The proposed laws also would danger­ously broaden the defin­i­tion of terror­ism. The intent require­ment – “seek­ing to intim­id­ate or coerce civil­ian popu­la­tions” – can easily be twis­ted to cover protest­ors or activ­ists, espe­cially when it comes to prop­erty damage. In the wake of El Paso, prom­in­ent U.S. Senat­ors and the pres­id­ent have already sought to deflect atten­tion from white suprem­acists by brand­ing anti-fascist protest­ors as domestic terror­ists. During protests follow­ing the 2017 pres­id­en­tial inaug­ur­a­tion, the DOJ tried to use anti-riot­ing laws to prosec­ute over 200 people who were near places where cars were damaged and windows were shattered. The new bills would risk brand­ing such protest­ors as terror­ists.

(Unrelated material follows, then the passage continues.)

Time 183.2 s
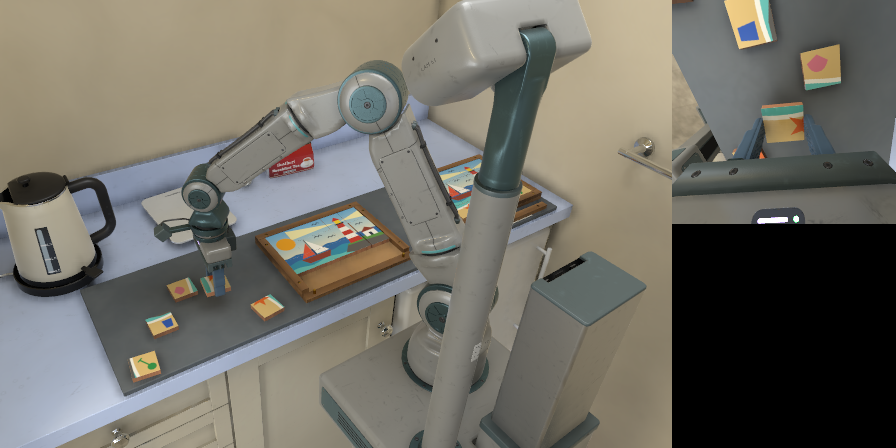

Instead of a new law, what we need is a more robust account­ing of white suprem­acist viol­ence, and an appro­pri­ate focus on it. While the McSally proposal requires the DOJ, the FBI, and the Depart­ment of Home­land Secur­ity to give Congress and the public more inform­a­tion about domestic terror­ism invest­ig­a­tions and prosec­u­tions, it does not go far enough. The bill requires a look­back report from 1995 to the present on the number of domestic terror­ism incid­ents and the deaths and injur­ies result­ing from them, but it does­n’t require details about the perpet­rat­ors or organ­iz­a­tions involved, prevent­ing an account­ing of white suprem­acist viol­ence. Since the FBI has long labeled most white suprem­acist viol­ence as hate crimes or gang crimes rather than domestic terror­ism, this histor­ical data will present a skewed picture. Dylann Roof’s rampage and Heather Heyer’s murder, for example, would likely be excluded from such an account­ing. The bill does a little better with annual forward-look­ing reports, which must also contain “a detailed explan­a­tion of each [domestic terror­ism] incid­ent.” But it does­n’t require the disclos­ure of the policy decisions that inform enforce­ment prior­it­ies or any inform­a­tion on how the FBI categor­izes and clas­si­fies cases, which is crit­ical to under­stand­ing who the FBI is target­ing under its substan­tial counter-terror­ism author­it­ies. In contrast, the Domestic Terror­ism DATA Act intro­duced by Rep. Bennie Thompson (D- MS) contains far more gran­u­lar report­ing provi­sions, which would actu­ally give Congress more of the tools it needs to formu­late effect­ive and rights-respect­ing policies to address white suprem­acist viol­ence.

Every first-year lawyer is told that hard cases make bad law. We agree that our nation’s law enforce­ment community needs to make address­ing white suprem­acist viol­ence a prior­ity, and that Congress should ensure that happens.  However, we need to avoid going down a path that will not make minor­ity communit­ies any safer, but instead further open the door to discrim­in­at­ory target­ing.